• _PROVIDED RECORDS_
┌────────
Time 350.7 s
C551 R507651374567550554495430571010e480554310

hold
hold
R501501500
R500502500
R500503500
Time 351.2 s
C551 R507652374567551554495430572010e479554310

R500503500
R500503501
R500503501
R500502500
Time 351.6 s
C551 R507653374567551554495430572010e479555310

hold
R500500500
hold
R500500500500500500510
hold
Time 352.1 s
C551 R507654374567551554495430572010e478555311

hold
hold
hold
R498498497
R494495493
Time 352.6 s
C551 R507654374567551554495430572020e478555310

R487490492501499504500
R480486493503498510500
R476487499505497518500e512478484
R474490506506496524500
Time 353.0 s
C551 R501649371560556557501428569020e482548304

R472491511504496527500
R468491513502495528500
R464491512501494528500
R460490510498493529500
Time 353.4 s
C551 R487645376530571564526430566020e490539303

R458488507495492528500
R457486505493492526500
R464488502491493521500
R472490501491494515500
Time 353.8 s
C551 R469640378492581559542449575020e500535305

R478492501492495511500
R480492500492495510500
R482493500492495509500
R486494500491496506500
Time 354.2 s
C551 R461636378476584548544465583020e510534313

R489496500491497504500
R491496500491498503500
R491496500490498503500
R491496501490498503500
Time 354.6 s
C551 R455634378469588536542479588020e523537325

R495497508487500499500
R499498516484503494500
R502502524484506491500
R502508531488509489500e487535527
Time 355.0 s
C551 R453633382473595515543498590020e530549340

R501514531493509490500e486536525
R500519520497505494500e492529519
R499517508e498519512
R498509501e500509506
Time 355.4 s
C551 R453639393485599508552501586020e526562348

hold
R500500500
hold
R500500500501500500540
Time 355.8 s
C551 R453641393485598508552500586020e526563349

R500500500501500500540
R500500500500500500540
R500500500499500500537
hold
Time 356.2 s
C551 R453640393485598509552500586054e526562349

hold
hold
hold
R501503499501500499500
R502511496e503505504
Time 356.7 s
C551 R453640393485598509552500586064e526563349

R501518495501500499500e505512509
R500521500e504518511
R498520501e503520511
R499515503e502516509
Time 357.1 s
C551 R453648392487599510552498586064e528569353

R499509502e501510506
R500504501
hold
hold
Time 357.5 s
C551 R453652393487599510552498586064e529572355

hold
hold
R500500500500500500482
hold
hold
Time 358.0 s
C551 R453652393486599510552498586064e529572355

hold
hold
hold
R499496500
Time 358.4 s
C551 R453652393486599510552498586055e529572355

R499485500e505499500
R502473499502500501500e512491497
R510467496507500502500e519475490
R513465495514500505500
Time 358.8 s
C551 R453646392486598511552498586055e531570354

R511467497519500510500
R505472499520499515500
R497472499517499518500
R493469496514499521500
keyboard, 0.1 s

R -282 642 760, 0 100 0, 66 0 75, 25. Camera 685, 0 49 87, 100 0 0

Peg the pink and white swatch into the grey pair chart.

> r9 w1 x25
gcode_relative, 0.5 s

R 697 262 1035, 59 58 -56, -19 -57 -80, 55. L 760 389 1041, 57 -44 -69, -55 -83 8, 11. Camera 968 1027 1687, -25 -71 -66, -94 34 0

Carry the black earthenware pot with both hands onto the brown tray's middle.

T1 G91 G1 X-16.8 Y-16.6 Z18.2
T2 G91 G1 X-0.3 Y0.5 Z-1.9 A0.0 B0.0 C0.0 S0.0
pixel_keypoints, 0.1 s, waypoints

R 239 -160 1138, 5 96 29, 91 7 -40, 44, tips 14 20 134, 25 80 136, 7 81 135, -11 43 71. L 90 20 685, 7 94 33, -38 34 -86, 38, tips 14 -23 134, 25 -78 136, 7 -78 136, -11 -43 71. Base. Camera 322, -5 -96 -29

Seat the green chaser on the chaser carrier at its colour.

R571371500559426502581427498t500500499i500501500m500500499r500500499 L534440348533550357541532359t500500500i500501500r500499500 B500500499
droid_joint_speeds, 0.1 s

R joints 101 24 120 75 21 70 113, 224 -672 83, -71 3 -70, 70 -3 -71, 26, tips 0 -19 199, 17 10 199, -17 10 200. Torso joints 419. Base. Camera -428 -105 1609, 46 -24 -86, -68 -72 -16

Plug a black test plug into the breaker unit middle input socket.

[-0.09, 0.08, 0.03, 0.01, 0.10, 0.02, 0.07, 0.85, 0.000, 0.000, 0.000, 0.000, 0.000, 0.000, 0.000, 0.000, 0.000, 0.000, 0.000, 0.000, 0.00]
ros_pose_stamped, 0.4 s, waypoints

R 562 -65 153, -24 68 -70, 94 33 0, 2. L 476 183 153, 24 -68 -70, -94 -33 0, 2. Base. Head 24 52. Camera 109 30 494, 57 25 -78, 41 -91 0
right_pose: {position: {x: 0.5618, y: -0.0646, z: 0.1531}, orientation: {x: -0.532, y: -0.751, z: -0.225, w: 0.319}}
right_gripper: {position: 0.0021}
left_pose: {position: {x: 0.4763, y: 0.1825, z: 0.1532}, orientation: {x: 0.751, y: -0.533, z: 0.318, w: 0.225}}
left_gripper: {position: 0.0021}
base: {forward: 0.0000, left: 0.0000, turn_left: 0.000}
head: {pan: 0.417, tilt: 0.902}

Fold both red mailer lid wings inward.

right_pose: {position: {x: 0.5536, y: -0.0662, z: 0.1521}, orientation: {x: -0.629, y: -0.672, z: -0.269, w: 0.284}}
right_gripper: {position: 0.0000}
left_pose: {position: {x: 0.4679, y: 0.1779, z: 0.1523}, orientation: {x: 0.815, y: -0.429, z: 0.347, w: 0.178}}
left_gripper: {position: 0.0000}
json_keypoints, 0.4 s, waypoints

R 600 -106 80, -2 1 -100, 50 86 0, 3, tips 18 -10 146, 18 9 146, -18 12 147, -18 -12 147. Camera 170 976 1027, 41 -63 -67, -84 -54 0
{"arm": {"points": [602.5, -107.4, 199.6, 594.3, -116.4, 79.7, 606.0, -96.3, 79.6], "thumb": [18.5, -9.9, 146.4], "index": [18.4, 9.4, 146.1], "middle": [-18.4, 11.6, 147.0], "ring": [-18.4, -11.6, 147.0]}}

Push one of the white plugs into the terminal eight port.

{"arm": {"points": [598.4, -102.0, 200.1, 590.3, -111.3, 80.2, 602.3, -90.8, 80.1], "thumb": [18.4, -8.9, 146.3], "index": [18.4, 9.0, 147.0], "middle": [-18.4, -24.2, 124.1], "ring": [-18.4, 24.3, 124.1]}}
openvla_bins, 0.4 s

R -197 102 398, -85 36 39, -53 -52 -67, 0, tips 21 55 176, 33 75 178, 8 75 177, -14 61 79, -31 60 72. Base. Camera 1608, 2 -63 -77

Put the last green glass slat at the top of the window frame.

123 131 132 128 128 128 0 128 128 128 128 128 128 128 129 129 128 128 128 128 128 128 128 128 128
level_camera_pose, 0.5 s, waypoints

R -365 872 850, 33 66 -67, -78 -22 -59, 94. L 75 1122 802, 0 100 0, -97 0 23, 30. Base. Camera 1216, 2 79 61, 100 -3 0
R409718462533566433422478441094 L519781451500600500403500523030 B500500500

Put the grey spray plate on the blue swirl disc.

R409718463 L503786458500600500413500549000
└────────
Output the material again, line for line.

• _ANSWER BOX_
Time 350.7 s
C551 R507651374567550554495430571010e480554310

hold
hold
R501501500
R500502500
R500503500
Time 351.2 s
C551 R507652374567551554495430572010e479554310

R500503500
R500503501
R500503501
R500502500
Time 351.6 s
C551 R507653374567551554495430572010e479555310

hold
R500500500
hold
R500500500500500500510
hold
Time 352.1 s
C551 R507654374567551554495430572010e478555311

hold
hold
hold
R498498497
R494495493
Time 352.6 s
C551 R507654374567551554495430572020e478555310

R487490492501499504500
R480486493503498510500
R476487499505497518500e512478484
R474490506506496524500
Time 353.0 s
C551 R501649371560556557501428569020e482548304

R472491511504496527500
R468491513502495528500
R464491512501494528500
R460490510498493529500
Time 353.4 s
C551 R487645376530571564526430566020e490539303

R458488507495492528500
R457486505493492526500
R464488502491493521500
R472490501491494515500
Time 353.8 s
C551 R469640378492581559542449575020e500535305

R478492501492495511500
R480492500492495510500
R482493500492495509500
R486494500491496506500
Time 354.2 s
C551 R461636378476584548544465583020e510534313

R489496500491497504500
R491496500491498503500
R491496500490498503500
R491496501490498503500
Time 354.6 s
C551 R455634378469588536542479588020e523537325

R495497508487500499500
R499498516484503494500
R502502524484506491500
R502508531488509489500e487535527
Time 355.0 s
C551 R453633382473595515543498590020e530549340

R501514531493509490500e486536525
R500519520497505494500e492529519
R499517508e498519512
R498509501e500509506
Time 355.4 s
C551 R453639393485599508552501586020e526562348

hold
R500500500
hold
R500500500501500500540
Time 355.8 s
C551 R453641393485598508552500586020e526563349

R500500500501500500540
R500500500500500500540
R500500500499500500537
hold
Time 356.2 s
C551 R453640393485598509552500586054e526562349

hold
hold
hold
R501503499501500499500
R502511496e503505504
Time 356.7 s
C551 R453640393485598509552500586064e526563349

R501518495501500499500e505512509
R500521500e504518511
R498520501e503520511
R499515503e502516509
Time 357.1 s
C551 R453648392487599510552498586064e528569353

R499509502e501510506
R500504501
hold
hold
Time 357.5 s
C551 R453652393487599510552498586064e529572355

hold
hold
R500500500500500500482
hold
hold
Time 358.0 s
C551 R453652393486599510552498586064e529572355

hold
hold
hold
R499496500
Time 358.4 s
C551 R453652393486599510552498586055e529572355

R499485500e505499500
R502473499502500501500e512491497
R510467496507500502500e519475490
R513465495514500505500
Time 358.8 s
C551 R453646392486598511552498586055e531570354

R511467497519500510500
R505472499520499515500
R497472499517499518500
R493469496514499521500
keyboard, 0.1 s

R -282 642 760, 0 100 0, 66 0 75, 25. Camera 685, 0 49 87, 100 0 0

Peg the pink and white swatch into the grey pair chart.

> r9 w1 x25
gcode_relative, 0.5 s

R 697 262 1035, 59 58 -56, -19 -57 -80, 55. L 760 389 1041, 57 -44 -69, -55 -83 8, 11. Camera 968 1027 1687, -25 -71 -66, -94 34 0

Carry the black earthenware pot with both hands onto the brown tray's middle.

T1 G91 G1 X-16.8 Y-16.6 Z18.2
T2 G91 G1 X-0.3 Y0.5 Z-1.9 A0.0 B0.0 C0.0 S0.0
pixel_keypoints, 0.1 s, waypoints

R 239 -160 1138, 5 96 29, 91 7 -40, 44, tips 14 20 134, 25 80 136, 7 81 135, -11 43 71. L 90 20 685, 7 94 33, -38 34 -86, 38, tips 14 -23 134, 25 -78 136, 7 -78 136, -11 -43 71. Base. Camera 322, -5 -96 -29

Seat the green chaser on the chaser carrier at its colour.

R571371500559426502581427498t500500499i500501500m500500499r500500499 L534440348533550357541532359t500500500i500501500r500499500 B500500499
droid_joint_speeds, 0.1 s

R joints 101 24 120 75 21 70 113, 224 -672 83, -71 3 -70, 70 -3 -71, 26, tips 0 -19 199, 17 10 199, -17 10 200. Torso joints 419. Base. Camera -428 -105 1609, 46 -24 -86, -68 -72 -16

Plug a black test plug into the breaker unit middle input socket.

[-0.09, 0.08, 0.03, 0.01, 0.10, 0.02, 0.07, 0.85, 0.000, 0.000, 0.000, 0.000, 0.000, 0.000, 0.000, 0.000, 0.000, 0.000, 0.000, 0.000, 0.00]
ros_pose_stamped, 0.4 s, waypoints

R 562 -65 153, -24 68 -70, 94 33 0, 2. L 476 183 153, 24 -68 -70, -94 -33 0, 2. Base. Head 24 52. Camera 109 30 494, 57 25 -78, 41 -91 0
right_pose: {position: {x: 0.5618, y: -0.0646, z: 0.1531}, orientation: {x: -0.532, y: -0.751, z: -0.225, w: 0.319}}
right_gripper: {position: 0.0021}
left_pose: {position: {x: 0.4763, y: 0.1825, z: 0.1532}, orientation: {x: 0.751, y: -0.533, z: 0.318, w: 0.225}}
left_gripper: {position: 0.0021}
base: {forward: 0.0000, left: 0.0000, turn_left: 0.000}
head: {pan: 0.417, tilt: 0.902}

Fold both red mailer lid wings inward.

right_pose: {position: {x: 0.5536, y: -0.0662, z: 0.1521}, orientation: {x: -0.629, y: -0.672, z: -0.269, w: 0.284}}
right_gripper: {position: 0.0000}
left_pose: {position: {x: 0.4679, y: 0.1779, z: 0.1523}, orientation: {x: 0.815, y: -0.429, z: 0.347, w: 0.178}}
left_gripper: {position: 0.0000}
json_keypoints, 0.4 s, waypoints

R 600 -106 80, -2 1 -100, 50 86 0, 3, tips 18 -10 146, 18 9 146, -18 12 147, -18 -12 147. Camera 170 976 1027, 41 -63 -67, -84 -54 0
{"arm": {"points": [602.5, -107.4, 199.6, 594.3, -116.4, 79.7, 606.0, -96.3, 79.6], "thumb": [18.5, -9.9, 146.4], "index": [18.4, 9.4, 146.1], "middle": [-18.4, 11.6, 147.0], "ring": [-18.4, -11.6, 147.0]}}

Push one of the white plugs into the terminal eight port.

{"arm": {"points": [598.4, -102.0, 200.1, 590.3, -111.3, 80.2, 602.3, -90.8, 80.1], "thumb": [18.4, -8.9, 146.3], "index": [18.4, 9.0, 147.0], "middle": [-18.4, -24.2, 124.1], "ring": [-18.4, 24.3, 124.1]}}
openvla_bins, 0.4 s

R -197 102 398, -85 36 39, -53 -52 -67, 0, tips 21 55 176, 33 75 178, 8 75 177, -14 61 79, -31 60 72. Base. Camera 1608, 2 -63 -77

Put the last green glass slat at the top of the window frame.

123 131 132 128 128 128 0 128 128 128 128 128 128 128 129 129 128 128 128 128 128 128 128 128 128
level_camera_pose, 0.5 s, waypoints

R -365 872 850, 33 66 -67, -78 -22 -59, 94. L 75 1122 802, 0 100 0, -97 0 23, 30. Base. Camera 1216, 2 79 61, 100 -3 0
R409718462533566433422478441094 L519781451500600500403500523030 B500500500

Put the grey spray plate on the blue swirl disc.

R409718463 L503786458500600500413500549000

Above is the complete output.